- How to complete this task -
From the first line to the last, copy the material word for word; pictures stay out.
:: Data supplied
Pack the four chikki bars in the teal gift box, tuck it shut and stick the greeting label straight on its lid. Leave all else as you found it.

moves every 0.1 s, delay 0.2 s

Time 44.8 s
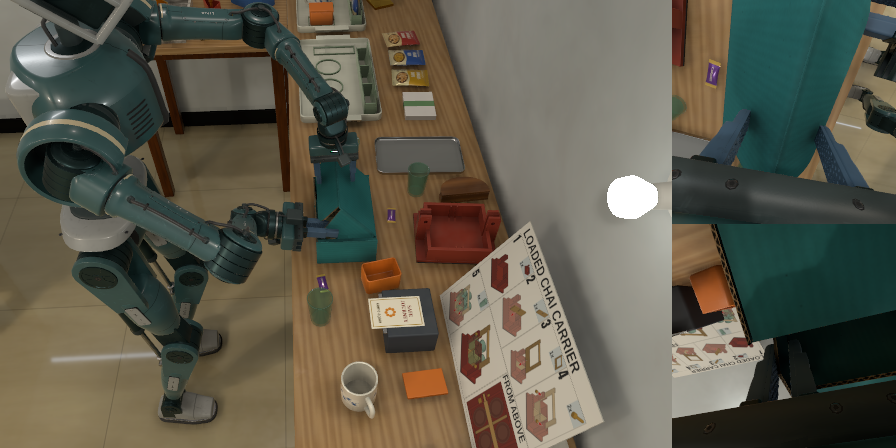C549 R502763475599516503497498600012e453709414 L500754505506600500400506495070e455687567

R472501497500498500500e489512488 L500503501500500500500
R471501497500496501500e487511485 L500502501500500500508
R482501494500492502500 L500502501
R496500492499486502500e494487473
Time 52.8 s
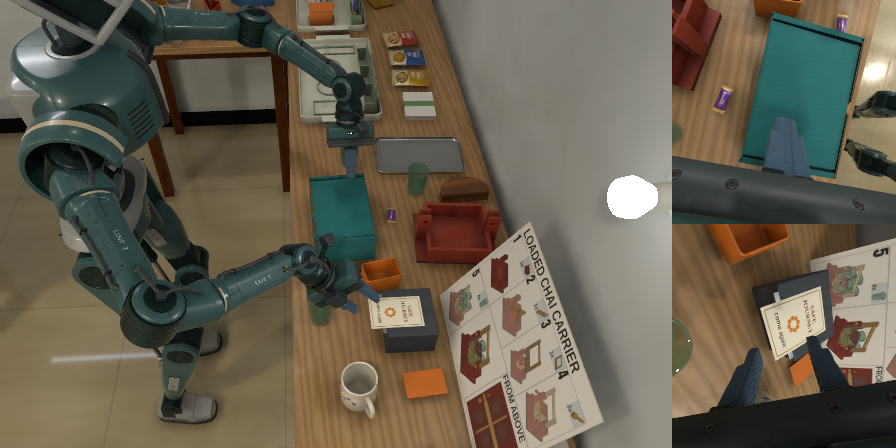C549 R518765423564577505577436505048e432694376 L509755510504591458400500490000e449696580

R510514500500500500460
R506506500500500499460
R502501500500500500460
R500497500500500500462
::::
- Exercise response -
Pack the four chikki bars in the teal gift box, tuck it shut and stick the greeting label straight on its lid. Leave all else as you found it.

moves every 0.1 s, delay 0.2 s

Time 44.8 s
C549 R502763475599516503497498600012e453709414 L500754505506600500400506495070e455687567

R472501497500498500500e489512488 L500503501500500500500
R471501497500496501500e487511485 L500502501500500500508
R482501494500492502500 L500502501
R496500492499486502500e494487473
Time 52.8 s
C549 R518765423564577505577436505048e432694376 L509755510504591458400500490000e449696580

R510514500500500500460
R506506500500500499460
R502501500500500500460
R500497500500500500462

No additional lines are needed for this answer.